This repository implements a file converterfrom OSC-EM JSON to PDBx/mmCIF. The JSON schema is defined in OSCEM and the PDBx/mmCIF format in (PDBML Schema v50 ).
** Option 1 ** You can download the executable from the releases and use it in terminal with the following flags:
- with
--json
specify path to json file that contains metadata - with
--dic
specify path to the PDBx/mmCIF dictionary file - with
--conversions
specify path to conversions table. This table includes correspondance in names between OSC-EM and PDBx - with
--level
specify the json element name that contains metadata entries. For SciCat that is usually "scientificMetadata" - with
--append
specify if the metadata should be added to existing mmCIF to later deposit it in PDB - with
--mmCIFfile
specify the path to existing mmCIF file. Throws an error if --append is false and --mmCIFfile is not specified - with
--output
specify the file to write the newly created mmCIF with metadata entries
** Option 2 ** If using in another GO application, you can install this package with
go get github.com/osc-em/converter-OSCEM-to-mmCIF
and then run it with some of the
...
parser.EMDBconvert(scientificMetadata, metadataLevelName, conversionsCsvPath, mmCIFdictPath, outputPath) // or
parser.PDBconvertFromPath(scientificMetadata, metadataLevelName, conversionsCsvPath, mmCIFdictPath, outputPath, mmCIFInputPath)

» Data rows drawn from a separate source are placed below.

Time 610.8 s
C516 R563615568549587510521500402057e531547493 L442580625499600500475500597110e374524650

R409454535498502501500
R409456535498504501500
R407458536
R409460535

The first argument in both functions is a scientificMetadata of type map[string]any
that expects an unmarshalled JSON.
Here no checks against OSCEM schema are implemented, it is assumed metadata validates against this schema. Validation might still be added in the next releases.
Converter explicitly parser through the PDBx definitions to extract as much data as possible. This allows for
- administrative categories sorted within mmCIF ( such as author information, grant, etc)
- em-related categories are sorted randomly, as there is no definitive sorting in PDB team as well
- file ends with information on atoms
- units in OSCEM definition are compared to PDBx ( converter for units will be implemented)
- numeric values are checked to be within a range allowed by PDBs
- values are checked to be within a list of attributes allowed by PDBx. This is additionally enhanced to match via regular expressions or ceratin logic.